Onderwerp: Bezoek-historie

RSJ R-914, 2 november 2018, beroep
Uitspraakdatum:02-11-2018

Dit onderwerp bevat de volgende rubrieken.

Nummer:          R-914

Betreft: [klaagster]        datum: 2 november 2018

 

De beroepscommissie als bedoeld in artikel 73, eerste lid, van de Penitentiaire beginselenwet (Pbw) heeft kennisgenomen van een bij het secretariaat van de Raad ingekomen beroepschrift, ingediend door mr. P.J. Stronks, namens

[…], verder te noemen klaagster,

gericht tegen een op 2 mei 2018 genomen beslissing van de selectiefunctionaris, alsmede van de overige stukken, waaronder de bestreden beslissing.

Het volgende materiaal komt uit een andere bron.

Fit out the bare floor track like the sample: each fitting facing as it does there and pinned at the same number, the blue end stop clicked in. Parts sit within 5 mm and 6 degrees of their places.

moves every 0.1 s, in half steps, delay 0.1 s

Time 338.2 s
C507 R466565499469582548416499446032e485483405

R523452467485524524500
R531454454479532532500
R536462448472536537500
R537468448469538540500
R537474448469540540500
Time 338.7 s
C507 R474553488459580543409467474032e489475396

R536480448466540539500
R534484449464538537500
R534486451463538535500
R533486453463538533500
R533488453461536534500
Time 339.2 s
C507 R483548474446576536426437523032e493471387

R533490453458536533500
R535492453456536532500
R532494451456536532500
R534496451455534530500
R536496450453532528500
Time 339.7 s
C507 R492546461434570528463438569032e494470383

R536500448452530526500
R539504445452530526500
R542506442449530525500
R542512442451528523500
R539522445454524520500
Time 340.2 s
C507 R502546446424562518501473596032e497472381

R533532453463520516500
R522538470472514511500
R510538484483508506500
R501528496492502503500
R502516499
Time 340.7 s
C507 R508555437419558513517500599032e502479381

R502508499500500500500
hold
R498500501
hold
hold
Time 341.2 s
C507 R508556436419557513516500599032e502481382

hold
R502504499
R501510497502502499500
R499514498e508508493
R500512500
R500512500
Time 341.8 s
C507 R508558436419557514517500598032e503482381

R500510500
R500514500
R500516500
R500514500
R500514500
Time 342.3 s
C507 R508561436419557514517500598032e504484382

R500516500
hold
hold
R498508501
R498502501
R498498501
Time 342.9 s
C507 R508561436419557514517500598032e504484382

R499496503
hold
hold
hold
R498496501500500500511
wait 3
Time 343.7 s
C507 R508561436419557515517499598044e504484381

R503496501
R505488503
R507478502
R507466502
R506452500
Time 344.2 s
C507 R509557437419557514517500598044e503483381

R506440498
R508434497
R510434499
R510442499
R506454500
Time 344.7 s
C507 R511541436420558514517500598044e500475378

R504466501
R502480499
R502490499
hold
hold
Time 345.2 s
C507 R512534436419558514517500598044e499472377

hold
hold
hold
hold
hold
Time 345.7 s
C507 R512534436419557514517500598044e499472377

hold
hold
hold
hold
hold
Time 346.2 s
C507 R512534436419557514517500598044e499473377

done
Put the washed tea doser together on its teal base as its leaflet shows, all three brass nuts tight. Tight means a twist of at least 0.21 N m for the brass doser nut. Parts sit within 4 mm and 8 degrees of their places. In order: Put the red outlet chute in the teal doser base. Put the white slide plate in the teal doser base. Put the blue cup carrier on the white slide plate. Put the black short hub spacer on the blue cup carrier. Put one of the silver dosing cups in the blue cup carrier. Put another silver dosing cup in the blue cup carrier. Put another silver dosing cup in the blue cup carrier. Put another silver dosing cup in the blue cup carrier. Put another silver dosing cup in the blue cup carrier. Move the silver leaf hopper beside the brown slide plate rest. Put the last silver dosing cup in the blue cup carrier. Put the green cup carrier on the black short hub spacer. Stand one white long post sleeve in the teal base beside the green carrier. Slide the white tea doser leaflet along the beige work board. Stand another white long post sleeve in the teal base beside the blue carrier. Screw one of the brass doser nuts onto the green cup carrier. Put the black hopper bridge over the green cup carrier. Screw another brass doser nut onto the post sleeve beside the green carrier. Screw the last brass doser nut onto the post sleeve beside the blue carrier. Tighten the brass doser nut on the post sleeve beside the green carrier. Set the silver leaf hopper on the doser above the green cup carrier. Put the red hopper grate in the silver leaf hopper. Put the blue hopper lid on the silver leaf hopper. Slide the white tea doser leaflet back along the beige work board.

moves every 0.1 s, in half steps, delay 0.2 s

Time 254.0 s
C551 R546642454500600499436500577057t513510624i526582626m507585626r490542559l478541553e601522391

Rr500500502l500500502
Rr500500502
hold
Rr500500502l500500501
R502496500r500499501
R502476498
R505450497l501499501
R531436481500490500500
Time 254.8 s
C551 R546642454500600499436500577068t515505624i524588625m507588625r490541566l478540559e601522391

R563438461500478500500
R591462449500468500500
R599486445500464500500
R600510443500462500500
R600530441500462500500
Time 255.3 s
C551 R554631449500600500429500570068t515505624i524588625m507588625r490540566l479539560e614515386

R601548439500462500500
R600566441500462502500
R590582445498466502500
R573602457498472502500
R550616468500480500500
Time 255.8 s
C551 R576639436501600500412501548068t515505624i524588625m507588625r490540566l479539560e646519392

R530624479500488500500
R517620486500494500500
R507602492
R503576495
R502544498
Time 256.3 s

Op grond van haar onderzoek overweegt en beslist de beroepscommissie als volgt.

1.        De inhoud van de bestreden beslissing

De selectiefunctionaris heeft het bezwaarschrift van klaagster gericht tegen de beslissing haar te plaatsen in de gevangenis van de locatie Ter Peel te Sevenum niet-ontvankelijk verklaard.

2.        De feiten

Klaagster is sinds 18 februari 2018 gedetineerd. Zij verbleef in het huis van bewaring (h.v.b.) van de penitentiaire inrichting (p.i.) Utrecht locatie Nieuwersluis. Op 30 maart 2018 is zij geplaatst in de gevangenis van de locatie Ter Peel, waar een regime van beperkte gemeenschap geldt. Vanuit deze inrichting is zij geherselecteerd voor de gevangenis van de p.i. Utrecht locatie Nieuwersluis.

3.        De standpunten

3.1.      Namens klaagster is het beroep als volgt toegelicht.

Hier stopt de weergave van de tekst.